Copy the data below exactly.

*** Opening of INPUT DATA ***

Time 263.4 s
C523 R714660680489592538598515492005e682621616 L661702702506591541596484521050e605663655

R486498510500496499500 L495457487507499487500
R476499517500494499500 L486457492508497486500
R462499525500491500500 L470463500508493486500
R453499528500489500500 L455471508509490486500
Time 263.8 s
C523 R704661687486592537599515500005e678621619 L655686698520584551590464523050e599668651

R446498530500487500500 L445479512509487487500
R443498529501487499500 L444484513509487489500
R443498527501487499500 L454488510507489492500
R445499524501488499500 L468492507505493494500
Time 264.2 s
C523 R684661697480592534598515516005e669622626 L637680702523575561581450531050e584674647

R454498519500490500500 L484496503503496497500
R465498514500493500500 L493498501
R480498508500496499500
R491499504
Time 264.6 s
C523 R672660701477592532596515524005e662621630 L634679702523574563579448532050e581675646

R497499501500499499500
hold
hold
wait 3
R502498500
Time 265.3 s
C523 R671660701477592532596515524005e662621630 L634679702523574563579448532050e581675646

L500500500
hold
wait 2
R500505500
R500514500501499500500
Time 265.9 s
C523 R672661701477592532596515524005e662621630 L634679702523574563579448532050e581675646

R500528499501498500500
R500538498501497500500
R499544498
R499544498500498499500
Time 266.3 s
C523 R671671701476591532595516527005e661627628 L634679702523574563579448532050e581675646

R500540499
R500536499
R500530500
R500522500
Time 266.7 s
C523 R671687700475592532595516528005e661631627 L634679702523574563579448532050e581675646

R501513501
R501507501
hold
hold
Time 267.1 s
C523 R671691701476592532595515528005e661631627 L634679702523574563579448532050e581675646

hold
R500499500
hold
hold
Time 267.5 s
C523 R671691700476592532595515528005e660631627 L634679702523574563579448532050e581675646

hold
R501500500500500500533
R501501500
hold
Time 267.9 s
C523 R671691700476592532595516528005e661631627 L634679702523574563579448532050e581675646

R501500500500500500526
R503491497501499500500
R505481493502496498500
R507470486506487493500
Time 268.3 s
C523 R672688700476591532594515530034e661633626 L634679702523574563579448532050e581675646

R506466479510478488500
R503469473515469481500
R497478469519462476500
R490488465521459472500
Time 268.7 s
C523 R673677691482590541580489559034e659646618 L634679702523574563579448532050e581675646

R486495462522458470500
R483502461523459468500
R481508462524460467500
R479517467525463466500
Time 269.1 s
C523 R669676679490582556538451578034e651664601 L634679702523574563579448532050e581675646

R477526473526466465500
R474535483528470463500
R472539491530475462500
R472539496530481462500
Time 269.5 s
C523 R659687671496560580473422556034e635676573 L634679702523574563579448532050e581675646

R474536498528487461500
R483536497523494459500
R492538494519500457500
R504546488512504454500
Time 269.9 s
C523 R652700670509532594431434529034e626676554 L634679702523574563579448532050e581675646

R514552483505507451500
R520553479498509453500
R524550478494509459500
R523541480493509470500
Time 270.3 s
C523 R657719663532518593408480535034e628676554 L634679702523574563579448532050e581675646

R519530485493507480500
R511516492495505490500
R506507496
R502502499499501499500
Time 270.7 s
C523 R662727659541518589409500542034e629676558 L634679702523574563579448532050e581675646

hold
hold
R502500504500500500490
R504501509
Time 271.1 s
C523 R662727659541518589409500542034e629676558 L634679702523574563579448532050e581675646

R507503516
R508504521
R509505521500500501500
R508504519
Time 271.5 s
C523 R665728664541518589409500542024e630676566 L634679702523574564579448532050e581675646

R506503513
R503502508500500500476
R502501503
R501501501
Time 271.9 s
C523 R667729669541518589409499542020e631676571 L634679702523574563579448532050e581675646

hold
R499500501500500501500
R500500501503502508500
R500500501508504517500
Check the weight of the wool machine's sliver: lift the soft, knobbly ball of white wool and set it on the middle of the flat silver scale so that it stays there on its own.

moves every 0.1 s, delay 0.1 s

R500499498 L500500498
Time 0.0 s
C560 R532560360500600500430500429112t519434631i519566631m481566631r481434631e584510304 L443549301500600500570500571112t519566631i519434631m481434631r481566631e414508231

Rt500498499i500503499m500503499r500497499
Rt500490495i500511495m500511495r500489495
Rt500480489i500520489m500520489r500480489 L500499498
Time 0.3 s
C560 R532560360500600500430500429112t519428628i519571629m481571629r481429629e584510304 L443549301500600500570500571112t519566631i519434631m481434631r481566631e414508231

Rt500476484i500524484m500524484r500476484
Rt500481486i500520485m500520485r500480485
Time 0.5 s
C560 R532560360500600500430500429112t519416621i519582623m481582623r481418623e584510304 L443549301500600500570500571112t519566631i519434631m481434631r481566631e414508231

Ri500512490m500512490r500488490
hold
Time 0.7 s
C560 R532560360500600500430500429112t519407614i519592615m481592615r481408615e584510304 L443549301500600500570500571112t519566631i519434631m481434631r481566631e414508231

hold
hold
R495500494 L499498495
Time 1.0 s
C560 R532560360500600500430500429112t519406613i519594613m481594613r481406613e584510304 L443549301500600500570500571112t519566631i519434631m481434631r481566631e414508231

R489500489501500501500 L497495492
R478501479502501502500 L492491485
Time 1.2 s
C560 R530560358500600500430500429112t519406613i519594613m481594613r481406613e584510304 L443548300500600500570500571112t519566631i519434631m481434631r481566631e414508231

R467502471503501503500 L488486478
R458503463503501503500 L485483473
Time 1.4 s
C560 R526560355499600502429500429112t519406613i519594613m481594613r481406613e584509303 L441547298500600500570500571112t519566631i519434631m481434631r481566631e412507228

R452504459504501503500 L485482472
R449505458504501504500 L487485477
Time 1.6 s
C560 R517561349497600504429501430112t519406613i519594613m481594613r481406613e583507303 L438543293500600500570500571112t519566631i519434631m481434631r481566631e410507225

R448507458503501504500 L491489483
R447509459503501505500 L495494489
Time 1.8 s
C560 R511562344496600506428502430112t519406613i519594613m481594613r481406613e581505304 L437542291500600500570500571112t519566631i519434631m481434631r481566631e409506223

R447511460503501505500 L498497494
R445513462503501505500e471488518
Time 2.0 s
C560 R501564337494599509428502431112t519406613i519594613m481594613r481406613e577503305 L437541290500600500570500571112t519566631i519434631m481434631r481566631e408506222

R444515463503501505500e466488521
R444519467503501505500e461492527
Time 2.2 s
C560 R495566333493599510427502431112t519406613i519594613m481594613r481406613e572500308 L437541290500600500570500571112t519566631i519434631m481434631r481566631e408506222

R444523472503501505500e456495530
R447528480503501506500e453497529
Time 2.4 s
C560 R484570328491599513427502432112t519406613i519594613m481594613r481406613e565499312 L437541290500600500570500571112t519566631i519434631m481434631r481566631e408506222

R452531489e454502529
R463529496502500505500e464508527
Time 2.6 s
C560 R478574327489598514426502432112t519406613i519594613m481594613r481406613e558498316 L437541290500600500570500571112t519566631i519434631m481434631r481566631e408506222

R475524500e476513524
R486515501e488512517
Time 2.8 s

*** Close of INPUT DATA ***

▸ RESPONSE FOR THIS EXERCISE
Time 263.4 s
C523 R714660680489592538598515492005e682621616 L661702702506591541596484521050e605663655

R486498510500496499500 L495457487507499487500
R476499517500494499500 L486457492508497486500
R462499525500491500500 L470463500508493486500
R453499528500489500500 L455471508509490486500
Time 263.8 s
C523 R704661687486592537599515500005e678621619 L655686698520584551590464523050e599668651

R446498530500487500500 L445479512509487487500
R443498529501487499500 L444484513509487489500
R443498527501487499500 L454488510507489492500
R445499524501488499500 L468492507505493494500
Time 264.2 s
C523 R684661697480592534598515516005e669622626 L637680702523575561581450531050e584674647

R454498519500490500500 L484496503503496497500
R465498514500493500500 L493498501
R480498508500496499500
R491499504
Time 264.6 s
C523 R672660701477592532596515524005e662621630 L634679702523574563579448532050e581675646

R497499501500499499500
hold
hold
wait 3
R502498500
Time 265.3 s
C523 R671660701477592532596515524005e662621630 L634679702523574563579448532050e581675646

L500500500
hold
wait 2
R500505500
R500514500501499500500
Time 265.9 s
C523 R672661701477592532596515524005e662621630 L634679702523574563579448532050e581675646

R500528499501498500500
R500538498501497500500
R499544498
R499544498500498499500
Time 266.3 s
C523 R671671701476591532595516527005e661627628 L634679702523574563579448532050e581675646

R500540499
R500536499
R500530500
R500522500
Time 266.7 s
C523 R671687700475592532595516528005e661631627 L634679702523574563579448532050e581675646

R501513501
R501507501
hold
hold
Time 267.1 s
C523 R671691701476592532595515528005e661631627 L634679702523574563579448532050e581675646

hold
R500499500
hold
hold
Time 267.5 s
C523 R671691700476592532595515528005e660631627 L634679702523574563579448532050e581675646

hold
R501500500500500500533
R501501500
hold
Time 267.9 s
C523 R671691700476592532595516528005e661631627 L634679702523574563579448532050e581675646

R501500500500500500526
R503491497501499500500
R505481493502496498500
R507470486506487493500
Time 268.3 s
C523 R672688700476591532594515530034e661633626 L634679702523574563579448532050e581675646

R506466479510478488500
R503469473515469481500
R497478469519462476500
R490488465521459472500
Time 268.7 s
C523 R673677691482590541580489559034e659646618 L634679702523574563579448532050e581675646

R486495462522458470500
R483502461523459468500
R481508462524460467500
R479517467525463466500
Time 269.1 s
C523 R669676679490582556538451578034e651664601 L634679702523574563579448532050e581675646

R477526473526466465500
R474535483528470463500
R472539491530475462500
R472539496530481462500
Time 269.5 s
C523 R659687671496560580473422556034e635676573 L634679702523574563579448532050e581675646

R474536498528487461500
R483536497523494459500
R492538494519500457500
R504546488512504454500
Time 269.9 s
C523 R652700670509532594431434529034e626676554 L634679702523574563579448532050e581675646

R514552483505507451500
R520553479498509453500
R524550478494509459500
R523541480493509470500
Time 270.3 s
C523 R657719663532518593408480535034e628676554 L634679702523574563579448532050e581675646

R519530485493507480500
R511516492495505490500
R506507496
R502502499499501499500
Time 270.7 s
C523 R662727659541518589409500542034e629676558 L634679702523574563579448532050e581675646

hold
hold
R502500504500500500490
R504501509
Time 271.1 s
C523 R662727659541518589409500542034e629676558 L634679702523574563579448532050e581675646

R507503516
R508504521
R509505521500500501500
R508504519
Time 271.5 s
C523 R665728664541518589409500542024e630676566 L634679702523574564579448532050e581675646

R506503513
R503502508500500500476
R502501503
R501501501
Time 271.9 s
C523 R667729669541518589409499542020e631676571 L634679702523574563579448532050e581675646

hold
R499500501500500501500
R500500501503502508500
R500500501508504517500
Check the weight of the wool machine's sliver: lift the soft, knobbly ball of white wool and set it on the middle of the flat silver scale so that it stays there on its own.

moves every 0.1 s, delay 0.1 s

R500499498 L500500498
Time 0.0 s
C560 R532560360500600500430500429112t519434631i519566631m481566631r481434631e584510304 L443549301500600500570500571112t519566631i519434631m481434631r481566631e414508231

Rt500498499i500503499m500503499r500497499
Rt500490495i500511495m500511495r500489495
Rt500480489i500520489m500520489r500480489 L500499498
Time 0.3 s
C560 R532560360500600500430500429112t519428628i519571629m481571629r481429629e584510304 L443549301500600500570500571112t519566631i519434631m481434631r481566631e414508231

Rt500476484i500524484m500524484r500476484
Rt500481486i500520485m500520485r500480485
Time 0.5 s
C560 R532560360500600500430500429112t519416621i519582623m481582623r481418623e584510304 L443549301500600500570500571112t519566631i519434631m481434631r481566631e414508231

Ri500512490m500512490r500488490
hold
Time 0.7 s
C560 R532560360500600500430500429112t519407614i519592615m481592615r481408615e584510304 L443549301500600500570500571112t519566631i519434631m481434631r481566631e414508231

hold
hold
R495500494 L499498495
Time 1.0 s
C560 R532560360500600500430500429112t519406613i519594613m481594613r481406613e584510304 L443549301500600500570500571112t519566631i519434631m481434631r481566631e414508231

R489500489501500501500 L497495492
R478501479502501502500 L492491485
Time 1.2 s
C560 R530560358500600500430500429112t519406613i519594613m481594613r481406613e584510304 L443548300500600500570500571112t519566631i519434631m481434631r481566631e414508231

R467502471503501503500 L488486478
R458503463503501503500 L485483473
Time 1.4 s
C560 R526560355499600502429500429112t519406613i519594613m481594613r481406613e584509303 L441547298500600500570500571112t519566631i519434631m481434631r481566631e412507228

R452504459504501503500 L485482472
R449505458504501504500 L487485477
Time 1.6 s
C560 R517561349497600504429501430112t519406613i519594613m481594613r481406613e583507303 L438543293500600500570500571112t519566631i519434631m481434631r481566631e410507225

R448507458503501504500 L491489483
R447509459503501505500 L495494489
Time 1.8 s
C560 R511562344496600506428502430112t519406613i519594613m481594613r481406613e581505304 L437542291500600500570500571112t519566631i519434631m481434631r481566631e409506223

R447511460503501505500 L498497494
R445513462503501505500e471488518
Time 2.0 s
C560 R501564337494599509428502431112t519406613i519594613m481594613r481406613e577503305 L437541290500600500570500571112t519566631i519434631m481434631r481566631e408506222

R444515463503501505500e466488521
R444519467503501505500e461492527
Time 2.2 s
C560 R495566333493599510427502431112t519406613i519594613m481594613r481406613e572500308 L437541290500600500570500571112t519566631i519434631m481434631r481566631e408506222

R444523472503501505500e456495530
R447528480503501506500e453497529
Time 2.4 s
C560 R484570328491599513427502432112t519406613i519594613m481594613r481406613e565499312 L437541290500600500570500571112t519566631i519434631m481434631r481566631e408506222

R452531489e454502529
R463529496502500505500e464508527
Time 2.6 s
C560 R478574327489598514426502432112t519406613i519594613m481594613r481406613e558498316 L437541290500600500570500571112t519566631i519434631m481434631r481566631e408506222

R475524500e476513524
R486515501e488512517
Time 2.8 s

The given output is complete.